This subject has been treated by many, but out of the numerous ideas that have been brought to bear upon it, the writers have failed to elucidate the question fully, probably owing to the fact that in most parts they were themselves dubious as to the real cause. Last year W.S. gave a lengthy description in the Building News, in which he classified blistering and peeling of paint into one of blistering only. He stated in the beginning of his treatise the following:

"The subject of blistering of paint has from time to time engrossed the attention of practical men; but so far as we can follow it in the literature pertaining to the building trade, its cause has never been clearly laid down, and hence it is a detail enshrouded in mystery."

W.S. dwells mostly, in his following explanations on blistering paints, on steam raised in damp wood. Also an English painter, according to the Painters' Journal, lately reiterates the same theory, and gives sundry reasons how water will get into wood through paint, but is oblivious that the channels which lead water into wood are open to let it out again. He lays great stress on boiled oil holding water in suspense to cause blistering, which is merely a conjecture. Water boils at 212° F. and linseed oil at 600° F., consequently no water can possibly remain after boiling, and a drop of water put into boiling oil would cause an explosion too dangerous to be encountered.

It will be shown herewith that boiled oil, though in general use, is unfit for durable painting, that it is the cause of most of the troubles painters have to contend with, and that raw linseed oil seasoned by age is the only source to bind pigments for durable painting; but how to procure it is another trouble to overcome, as all our American raw linseed oil has been heated by the manufacturers, to qualify it for quick drying and an early market, thereby impairing its quality. After linseed oil has been boiled, it becomes a poor varnish; it remains soft and pliable when used in paint, giving way to air pressure from the wood in hot weather, forming blisters. Turpentine causes no blistering; it evaporates upon being exposed, and leaves the paint in a porous condition for the gas in the wood to escape; but all painters agree that blistering is caused by gas, and on investigation we find two main sources from which gas is generated to blister paint - one from the wood, the other from the ingredients of the paint. The first named source of gas is started in hot weather by expansion of air confined in painted wood, which presses against the paint and raises blisters when the paint is too soft to resist. Tough, well-cemented paint resists the pressure and keeps the air back.

These blisters mostly subside as soon as the air cools and returns to the pores, but subsequently peel off.

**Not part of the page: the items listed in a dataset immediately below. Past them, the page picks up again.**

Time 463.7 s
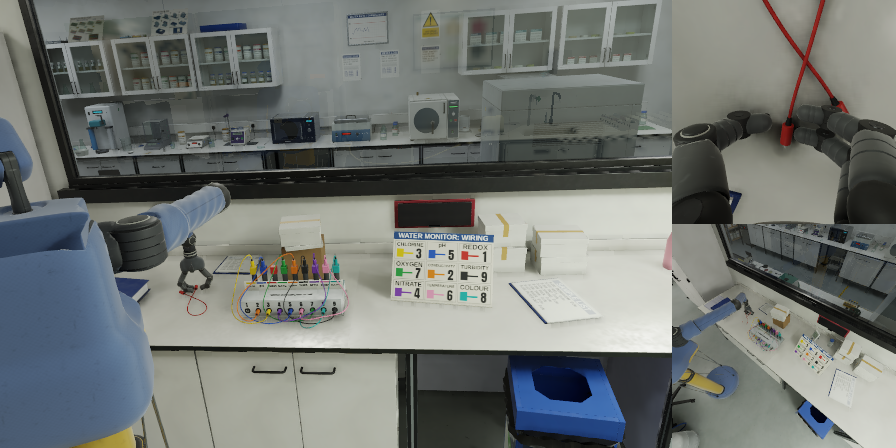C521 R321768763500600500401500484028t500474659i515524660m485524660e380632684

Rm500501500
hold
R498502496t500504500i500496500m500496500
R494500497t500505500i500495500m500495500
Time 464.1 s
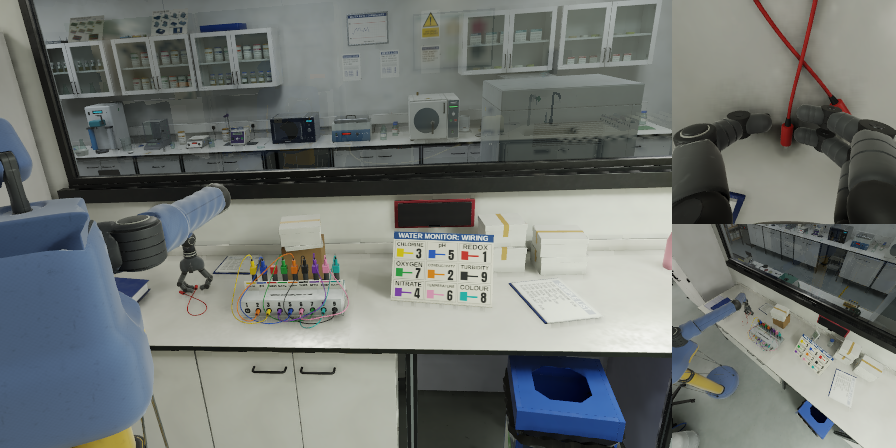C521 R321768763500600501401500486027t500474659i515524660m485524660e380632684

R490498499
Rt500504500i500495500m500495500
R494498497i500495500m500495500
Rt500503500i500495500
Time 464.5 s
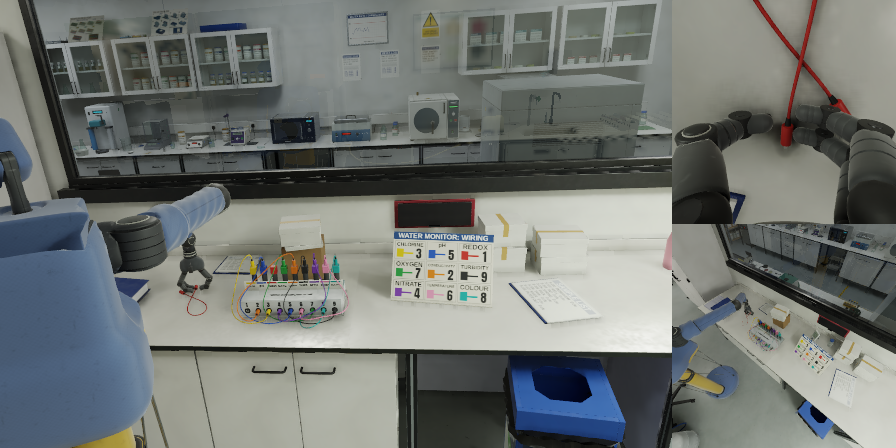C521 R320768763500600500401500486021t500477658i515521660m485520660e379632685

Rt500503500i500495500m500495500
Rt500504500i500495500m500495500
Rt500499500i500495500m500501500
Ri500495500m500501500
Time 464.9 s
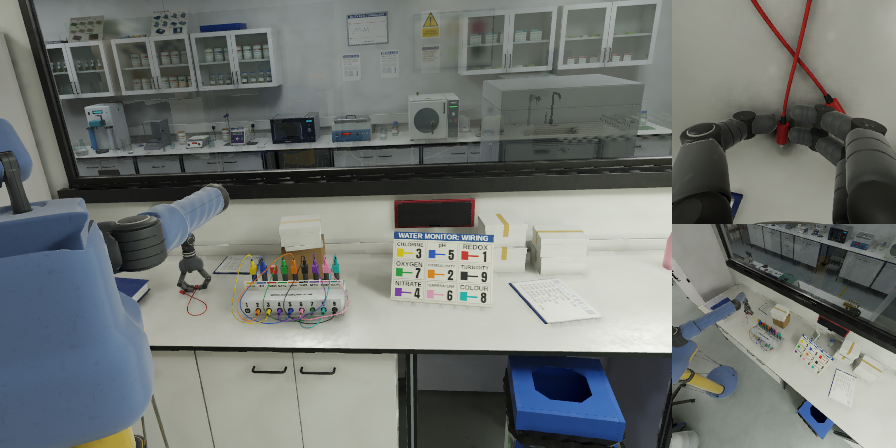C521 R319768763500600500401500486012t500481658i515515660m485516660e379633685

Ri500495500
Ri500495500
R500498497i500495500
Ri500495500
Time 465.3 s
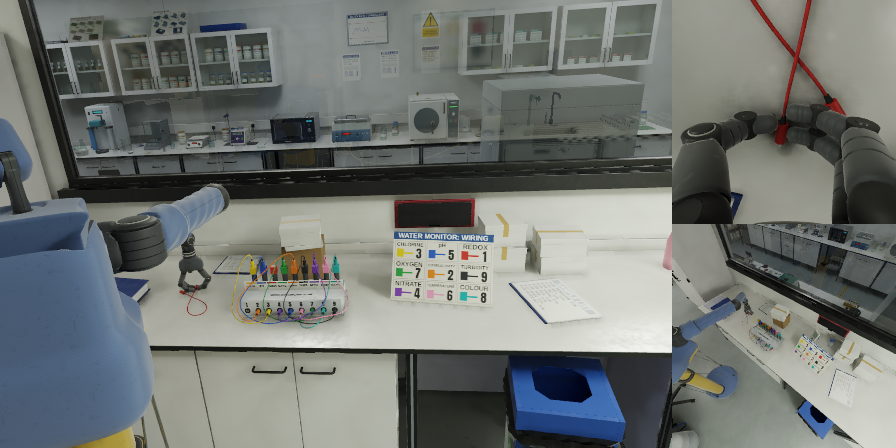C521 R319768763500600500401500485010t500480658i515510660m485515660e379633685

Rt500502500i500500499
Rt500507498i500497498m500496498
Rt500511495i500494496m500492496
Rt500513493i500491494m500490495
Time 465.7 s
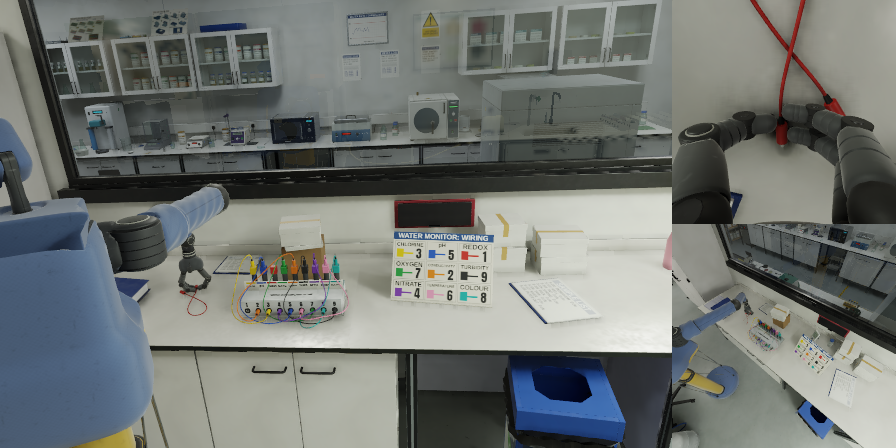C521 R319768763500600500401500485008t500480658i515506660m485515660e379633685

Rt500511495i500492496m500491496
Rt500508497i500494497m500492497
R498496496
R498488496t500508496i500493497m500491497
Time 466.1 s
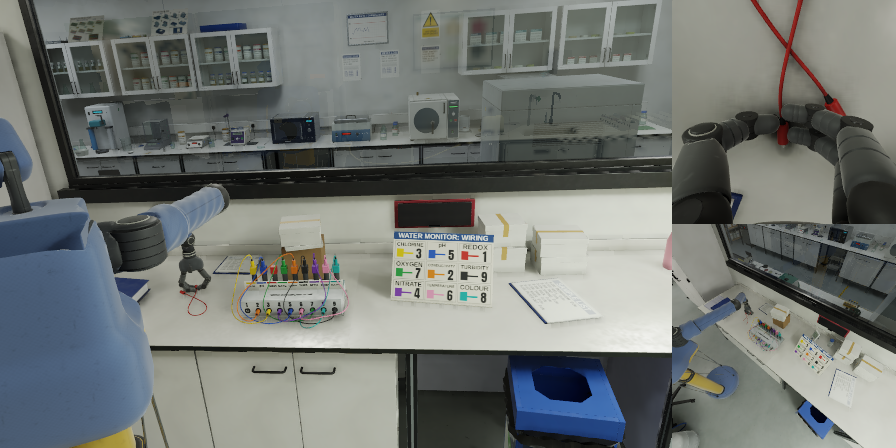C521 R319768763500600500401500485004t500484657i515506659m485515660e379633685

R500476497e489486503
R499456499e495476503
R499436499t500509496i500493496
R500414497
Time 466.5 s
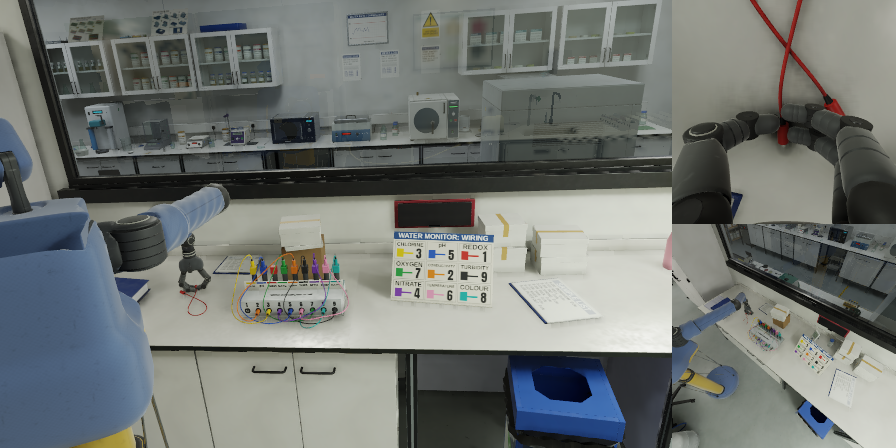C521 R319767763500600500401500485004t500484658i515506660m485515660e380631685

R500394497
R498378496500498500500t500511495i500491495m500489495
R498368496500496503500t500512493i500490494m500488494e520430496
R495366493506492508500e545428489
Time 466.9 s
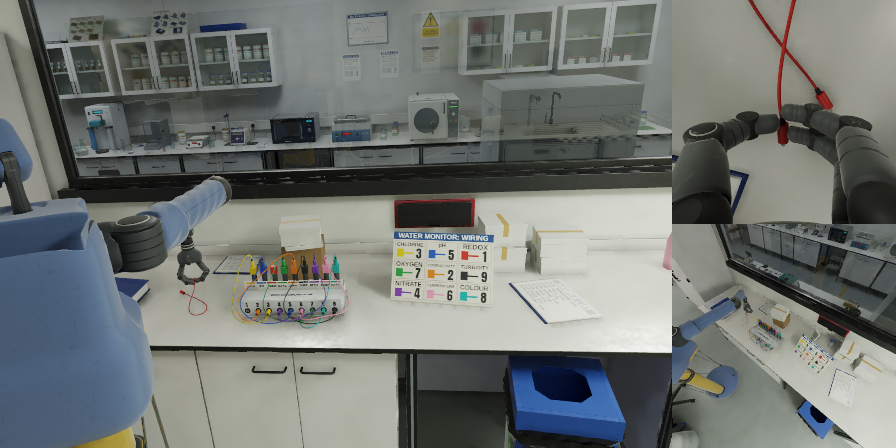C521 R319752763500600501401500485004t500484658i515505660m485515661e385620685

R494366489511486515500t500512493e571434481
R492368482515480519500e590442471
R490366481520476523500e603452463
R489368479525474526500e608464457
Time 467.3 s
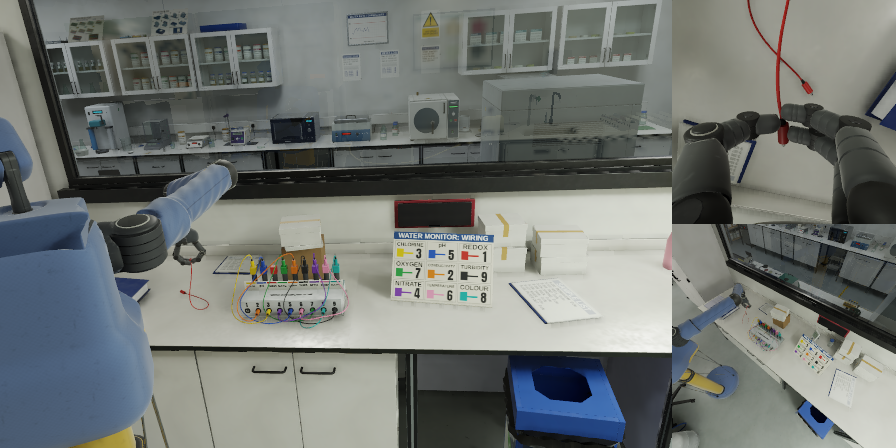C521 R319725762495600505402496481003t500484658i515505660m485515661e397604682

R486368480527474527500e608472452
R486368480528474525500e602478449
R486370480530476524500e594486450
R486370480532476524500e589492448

W.S. and others assert that damp in painted wood turns into steam when exposed to sun heat, forming blisters, which cannot be possible when we know that water does not take a gaseous form (steam) at less than 212° F. They have very likely been deluded by the known way of distilling water with the aid of sunshine without concentrating the rays of the sun, based upon the solubility of water in air, viz.: Air holds more water in solution (or suspension) in a warmer than in a cooler degree of temperature; by means of a simple apparatus sun-heated air is guided over sun-heated water, when the air saturated with water is conducted into a cooler, to give up its water again. But water has an influence toward hastening to blister paint; it holds the unhardened woodsap in solution, forming a slight solvent of the oil, thereby loosening the paint from the wood, favoring blistering and peeling. There is a certain kind of blister which appears in certain spots or places only, and nowhere else, puzzling many painters.

The explanation of this is the same as before - soft paint at these spots, caused by accident or sluggish workmen having saturated the wood with coal oil, wax, tar, grease, or any other paint-softening material before the wood was painted, which reacts on the paint to give way to air pressure, forming blisters.

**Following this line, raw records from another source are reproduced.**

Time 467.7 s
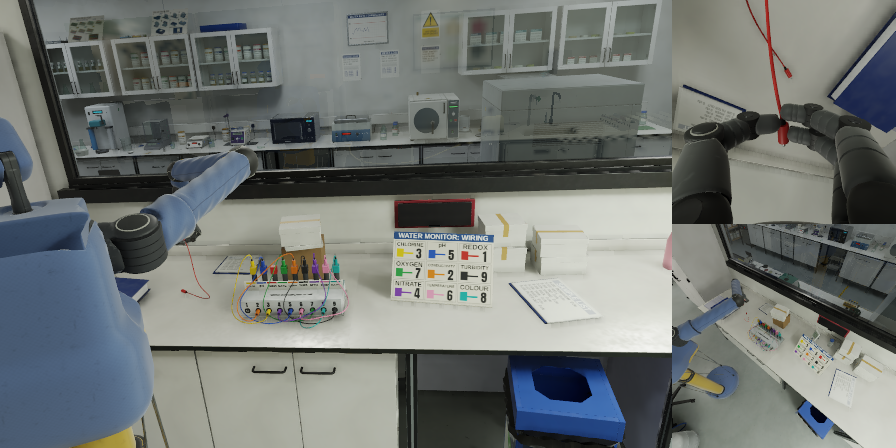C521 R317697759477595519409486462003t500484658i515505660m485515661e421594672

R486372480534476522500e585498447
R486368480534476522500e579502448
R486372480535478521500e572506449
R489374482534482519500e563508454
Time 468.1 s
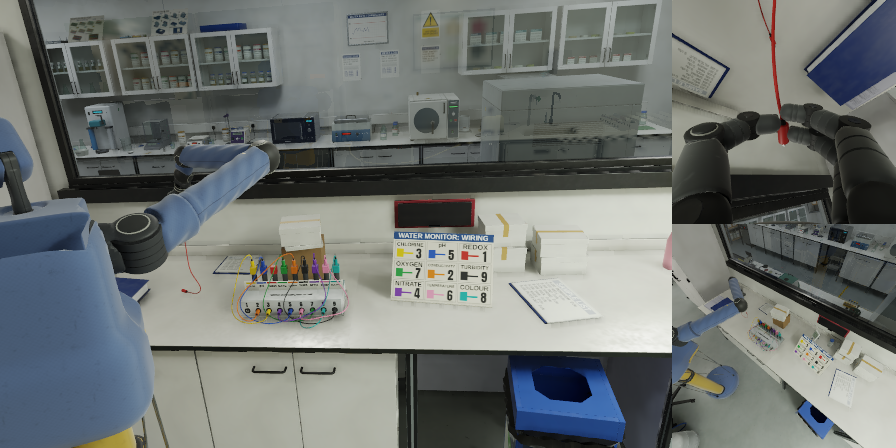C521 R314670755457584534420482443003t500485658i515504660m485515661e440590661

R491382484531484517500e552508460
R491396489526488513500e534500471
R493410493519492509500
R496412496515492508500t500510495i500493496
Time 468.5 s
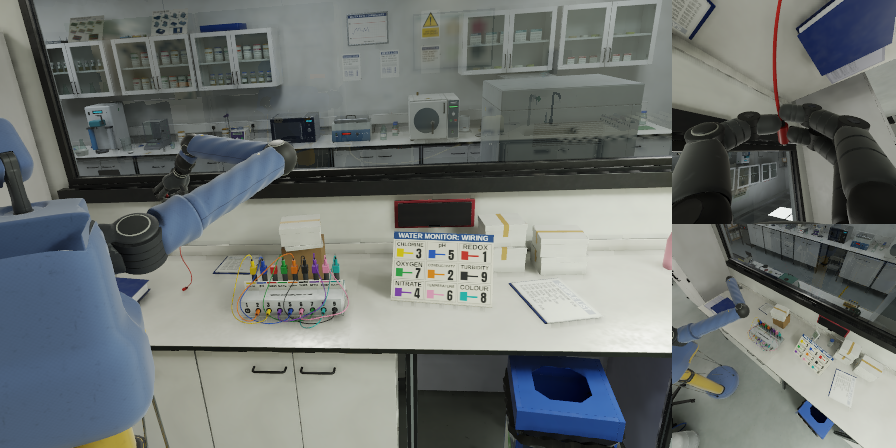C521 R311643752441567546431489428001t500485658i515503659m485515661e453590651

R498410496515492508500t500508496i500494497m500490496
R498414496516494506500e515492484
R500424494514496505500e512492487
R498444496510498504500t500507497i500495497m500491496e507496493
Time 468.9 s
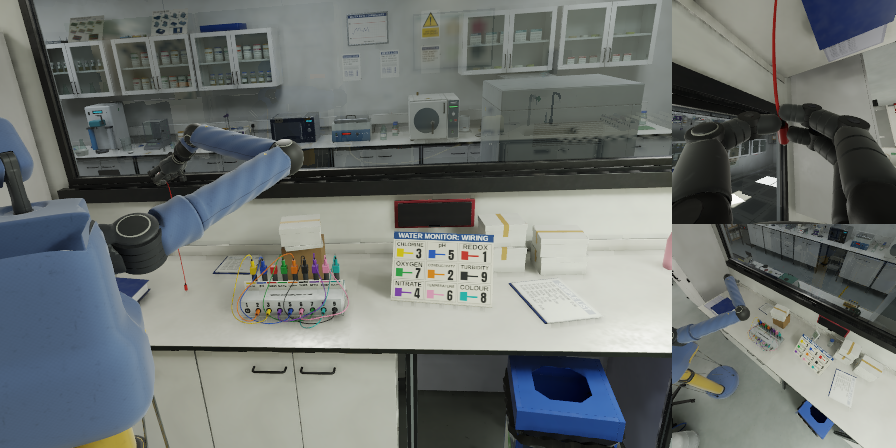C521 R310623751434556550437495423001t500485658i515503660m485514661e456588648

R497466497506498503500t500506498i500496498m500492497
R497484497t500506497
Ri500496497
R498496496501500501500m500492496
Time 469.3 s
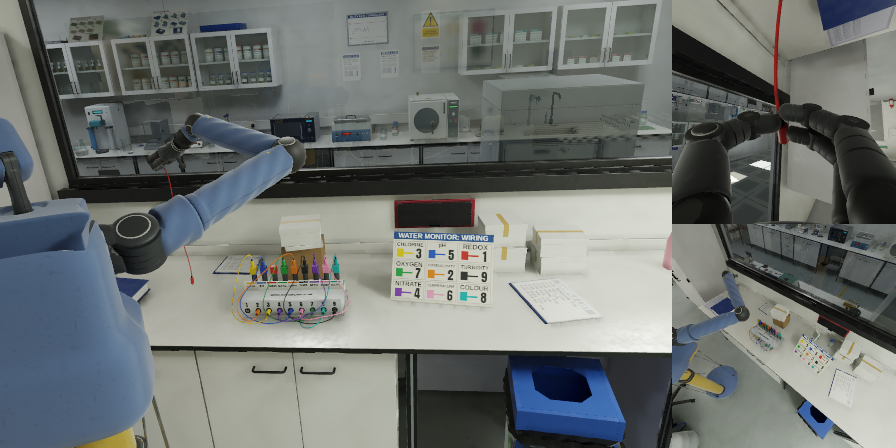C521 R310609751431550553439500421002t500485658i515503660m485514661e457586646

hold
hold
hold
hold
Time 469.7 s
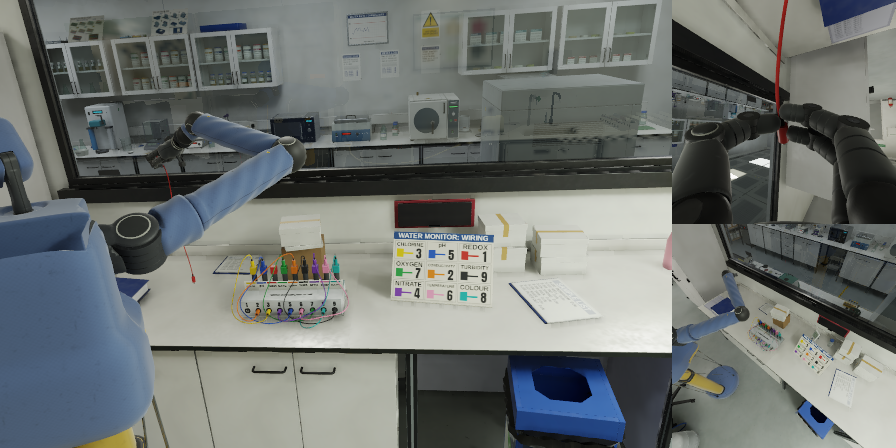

The second cause of paint blistering from the ingredients of the paint happens between any layer of paint or varnish on wood, iron, stone, or any other substance. Its origin is the gaseous formation of volatile oils during the heated season, of which the lighter coal oils play the most conspicuous part; they being less valuable than all other volatile oils, are used in low priced japan driers and varnishes. These volatile oils take a gaseous form at different temperatures, lie partly dormant until the thermometer hovers at 90° F. in the shade, when they develop into gas, forming blisters in airtight paint, or escape unnoticed in porous paint. This is the reason why coal-tar paint is so liable to blister in hot weather; an elastic, soft coal-tar covering holds part of its volatile oil confined until heated to generate into gas; a few drops only of such oil is sufficient to spoil the best painted work, and worse, when it has been applied in priming, it settles into the pores of the wood, needing often from two to three repetitions of scraping and repainting before the evil is overcome.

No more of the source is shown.